President Donald Trump said that “many of our best and brightest are leaving the medical profession entirely because of Obamacare.” But the number of physicians has increased since 2010, when the Affordable Care Act became law.
“We have anecdotes of physicians thinking about leaving the profession for a variety of reasons, but we see no significant number leaving because of the Affordable Care Act,” said Atul Grover, executive vice president at the Association of American Medical Colleges, in an email to FactCheck.org.
Trump’s latest attack on the health care law came during a “Make America Great Again Rally” in Louisville, Kentucky, on March 20.
Trump, March 20: Many of our best and brightest are leaving the medical profession entirely because of Obamacare. Obamacare has been a complete and total catastrophe, and it’s getting worse and worse by the day. And yet you watch the fake media, the fake news and they try to build it up. It’s a disaster, fellas. It’s a disaster.
Actually, the total number of active physicians has increased nearly 8 percent under the health care law, according to the Association of American Medical Colleges. The number jumped from 799,501 when the ACA became law in 2010, to 860,939 in 2015, the most recent data available. The increase is similar to the 9 percent jump over the previous five-year period, from 2005 to 2010, according to figures provided to us by the AAMC.
Since 2010, the number of physicians in internal medicine or providing family and general practice care — the two largest specialties — also has increased more than 4 percent.
Certainly, not all physicians are happy with the health care law. A 2016 survey by the Physicians Foundation and Merritt Hawkins, a consulting firm on physician staffing, found that 48.3 percent of physicians who responded gave the ACA a grade of D or F. A small percentage gave the law an A, and 48.5 percent gave it a B or C.

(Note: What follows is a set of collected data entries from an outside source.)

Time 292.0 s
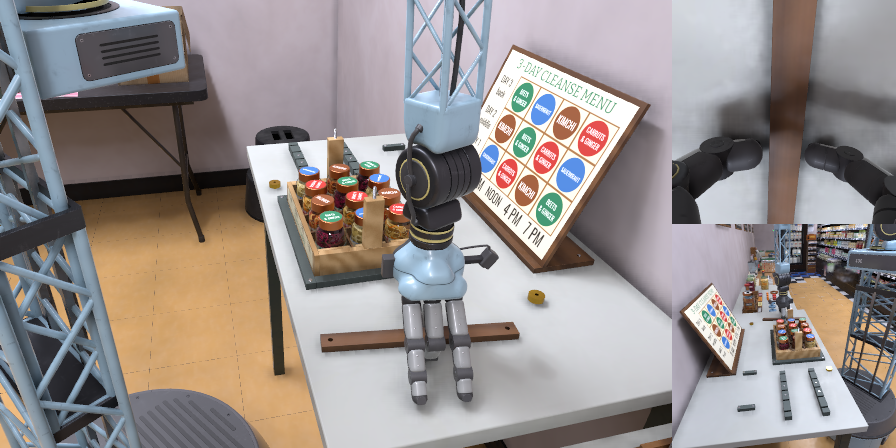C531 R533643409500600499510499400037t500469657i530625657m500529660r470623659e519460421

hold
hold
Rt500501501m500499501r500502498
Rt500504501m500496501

But Grover said that “recent data from the Association of American Medical Colleges indicate that physicians are, in fact, retiring two years later than they had previously.”
He added that “there is also no evidence of a declining interest in medicine since the ACA took effect.” We pointed that out last month when Sen. Ted Cruz claimed that “Obamacare is discouraging people from going to medical school.” In fact, medical school applicants and enrollees are at an all-time high.

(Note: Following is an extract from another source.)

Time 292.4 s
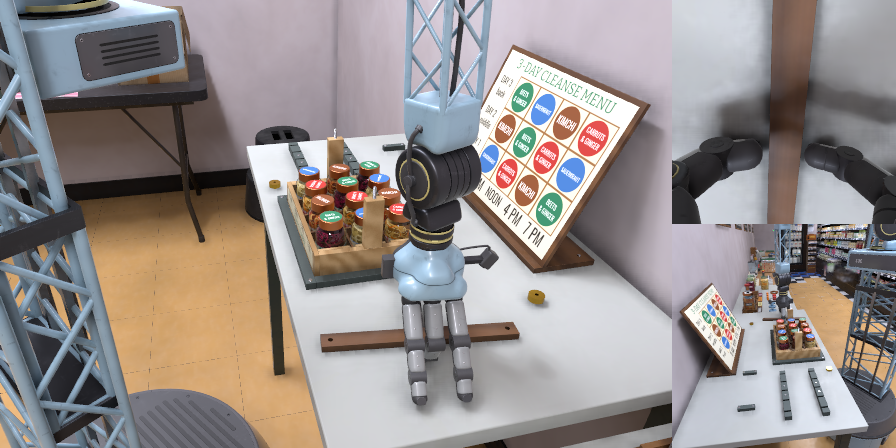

As we reported in that story, Grover’s organization has projected a physician shortfall in coming years, due primarily to an aging population. The AAMC set a goal of increasing first-year medical student enrollment by 30 percent by 2015-2016 (from the 2002-2003 level) to address this issue, and it nearly hit that mark on schedule. First-year enrollment is expected to reach the AAMC’s goal by 2017-2018, according to the organization’s 2015 enrollment report.
“The real challenge the physician workforce faces,” Grover said, “is the cap on federal support for graduate medical education established by Congress 20 years ago. As a result, there are not enough residency positions to fill demand.”
We requested supporting evidence for the president’s claim from the White House, but we haven’t yet received a response. We will update this item if we do.